A possible mobile communication device will now be described in more detail with reference to FIG. 2 showing a schematic, partially sectioned view of a communication device 200. Such a communication device is often referred to as user equipment (UE) or terminal. An appropriate mobile communication device may be provided by any device capable of sending and receiving radio signals. Non-limiting examples comprise a mobile station (MS) or mobile device such as a mobile phone or what is known as a ‘smart phone’, a computer provided with a wireless interface card or other wireless interface facility (e.g., USB dongle), personal data assistant (PDA) or a tablet provided with wireless communication capabilities, or any combinations of these or the like. A mobile communication device may provide, for example, communication of data for carrying communications such as voice, electronic mail (email), text message, multimedia and so on. Users may thus be offered and provided numerous services via their communication devices. Non-limiting examples of these services comprise two-way or multi-way calls, data communication or multimedia services or simply an access to a data communications network system, such as the Internet. Users may also be provided broadcast or multicast data. Non-limiting examples of the content comprise downloads, television and radio programs, videos, advertisements, various alerts and other information.
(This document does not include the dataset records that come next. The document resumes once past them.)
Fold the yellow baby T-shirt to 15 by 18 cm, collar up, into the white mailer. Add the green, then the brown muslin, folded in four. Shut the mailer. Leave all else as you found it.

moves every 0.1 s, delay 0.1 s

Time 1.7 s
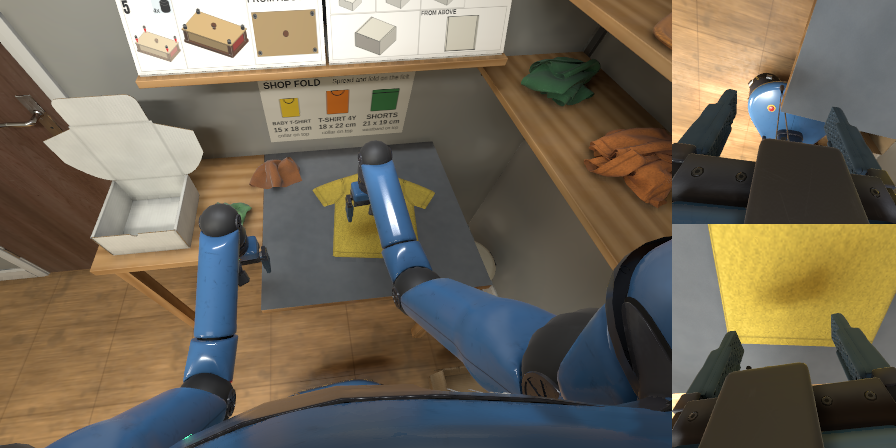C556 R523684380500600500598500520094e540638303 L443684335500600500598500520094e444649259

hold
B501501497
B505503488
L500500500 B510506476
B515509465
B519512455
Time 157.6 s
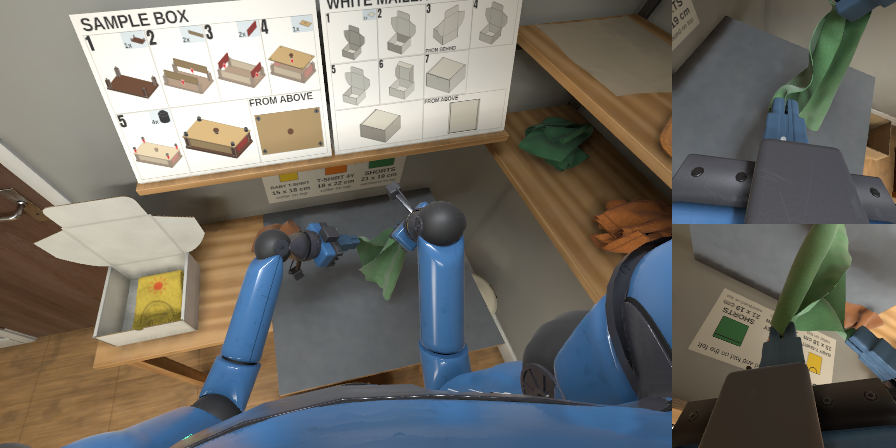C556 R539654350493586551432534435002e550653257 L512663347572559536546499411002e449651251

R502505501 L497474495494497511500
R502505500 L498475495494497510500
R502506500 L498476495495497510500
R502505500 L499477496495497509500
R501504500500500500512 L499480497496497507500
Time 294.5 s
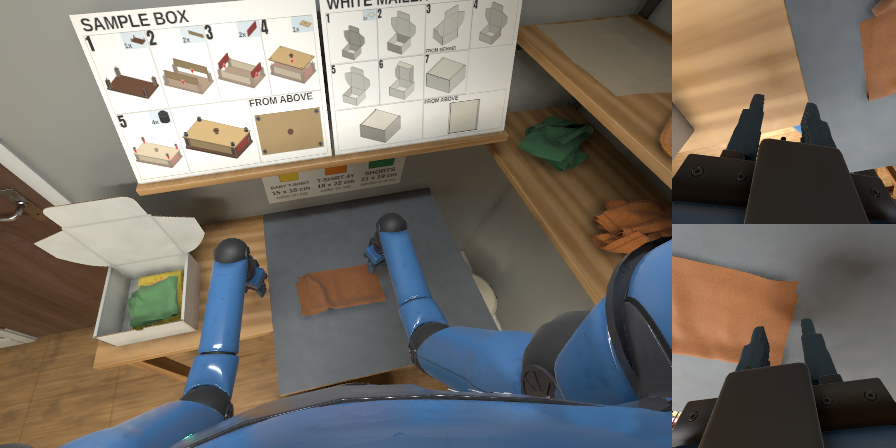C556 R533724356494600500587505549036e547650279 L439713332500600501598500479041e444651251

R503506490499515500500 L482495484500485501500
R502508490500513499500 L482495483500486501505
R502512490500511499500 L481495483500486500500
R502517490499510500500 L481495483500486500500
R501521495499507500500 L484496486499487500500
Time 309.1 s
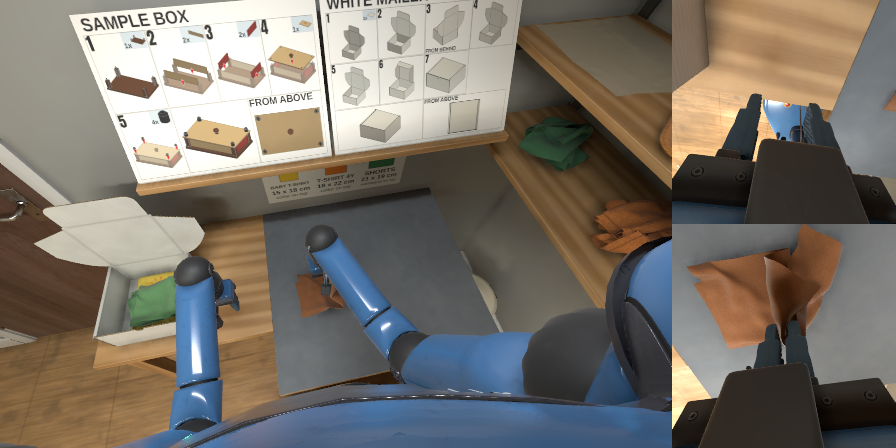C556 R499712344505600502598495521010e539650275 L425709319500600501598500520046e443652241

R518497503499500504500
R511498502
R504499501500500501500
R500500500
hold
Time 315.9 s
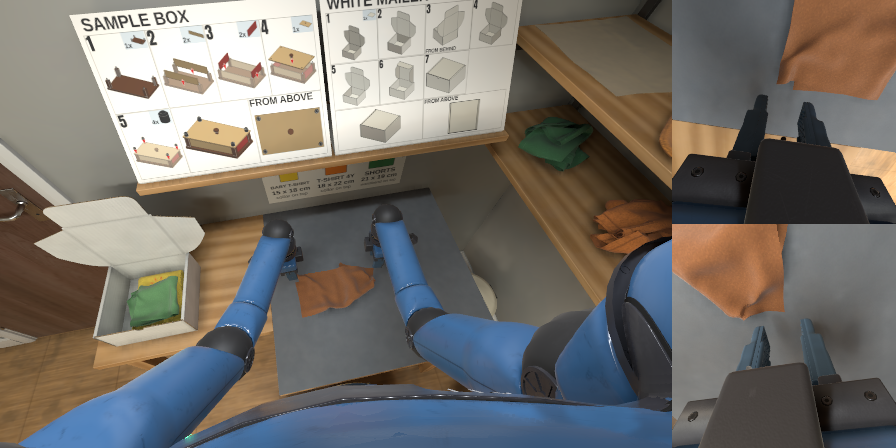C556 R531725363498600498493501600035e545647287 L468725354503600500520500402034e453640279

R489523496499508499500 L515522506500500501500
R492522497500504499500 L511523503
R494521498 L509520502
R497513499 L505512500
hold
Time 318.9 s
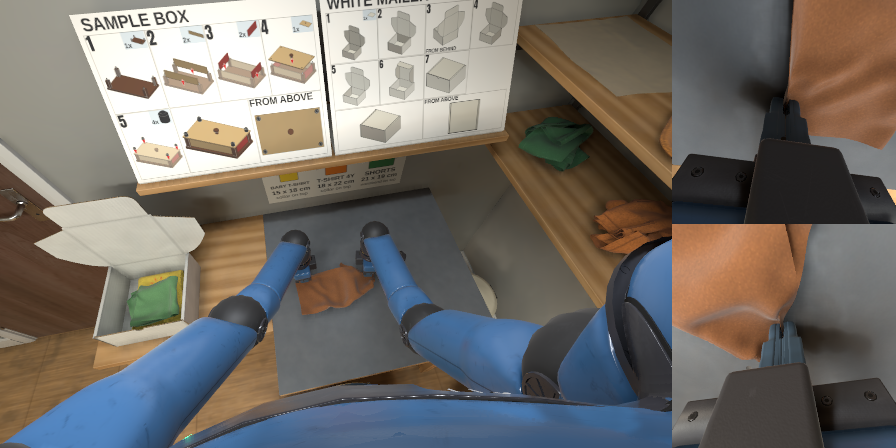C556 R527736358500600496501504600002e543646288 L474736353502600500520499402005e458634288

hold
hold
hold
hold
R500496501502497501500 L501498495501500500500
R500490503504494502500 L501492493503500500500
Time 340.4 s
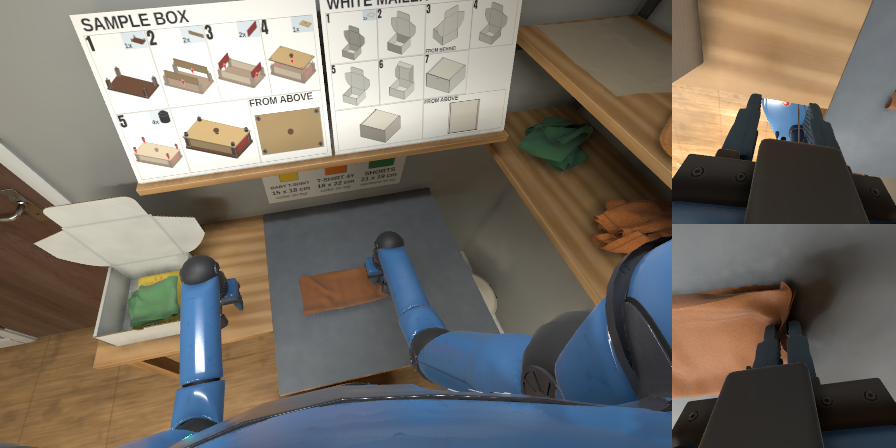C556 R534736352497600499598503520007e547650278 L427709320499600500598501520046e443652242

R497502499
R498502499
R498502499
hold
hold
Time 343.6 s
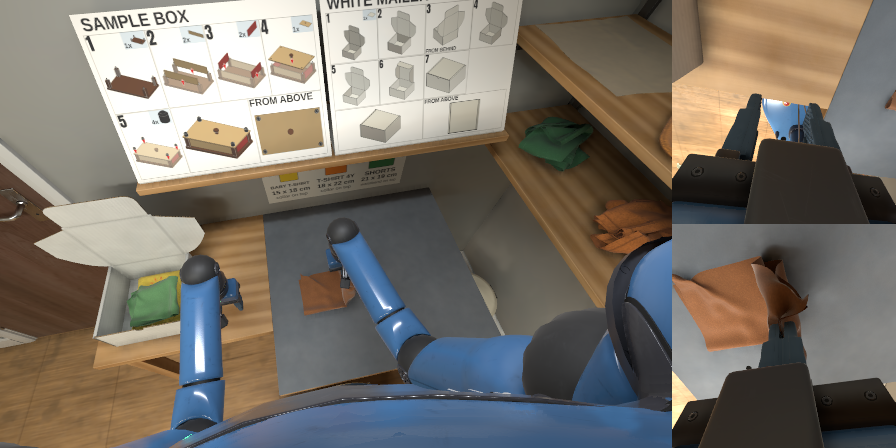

A mobile device is typically provided with at least one data processing entity 201, at least one memory 202 and other possible components 203 for use in software and hardware aided execution of tasks it is designed to perform, including control of access to and communications with access systems and other communication devices. The data processing, storage and other relevant control apparatus can be provided on an appropriate circuit board and/or in chipsets. This feature is denoted by reference 204. The user may control the operation of the mobile device by means of a suitable user interface such as key pad 205, voice commands, touch sensitive screen or pad, combinations thereof or the like. A display 208, a speaker and a microphone can be also provided. Furthermore, a mobile communication device may comprise appropriate connectors (either wired or wireless) to other devices and/or for connecting external accessories, for example hands-free equipment, thereto.

The mobile device 200 may receive signals over an air or radio interface 207 via appropriate apparatus for receiving and may transmit signals via appropriate apparatus for transmitting radio signals. In FIG. 2 transceiver apparatus is designated schematically by block 206. The transceiver apparatus 206 may be provided for example by means of a radio part and associated antenna arrangement. The antenna arrangement may be arranged internally or externally to the mobile device.

FIG. 3 shows an example embodiment of a control apparatus for a communication system, for example to be coupled to and/or for controlling a station of an access system, such as a RAN node, e.g. a base station, eNB or gNB, a relay node or a core network function such as AMF/SMF, or a server or host. The method may be implanted in a single control apparatus or across more than one control apparatus. The control apparatus may be integrated with or external to a node or module of a core network or RAN. In some embodiments, base stations comprise a separate control apparatus unit or module. In other embodiments, the control apparatus can be another network element such as a radio network controller or a spectrum controller. In some embodiments, each base station may have such a control apparatus as well as a control apparatus being provided in a radio network controller. The control apparatus 300 can be arranged to provide control on communications in the service area of the system. The control apparatus 300 comprises at least one memory 301, at least one data processing unit 302, 303 and an input/output interface 304. Via the interface the control apparatus can be coupled to a receiver and a transmitter of the base station. The receiver and/or the transmitter may be implemented as a radio front end or a remote radio head.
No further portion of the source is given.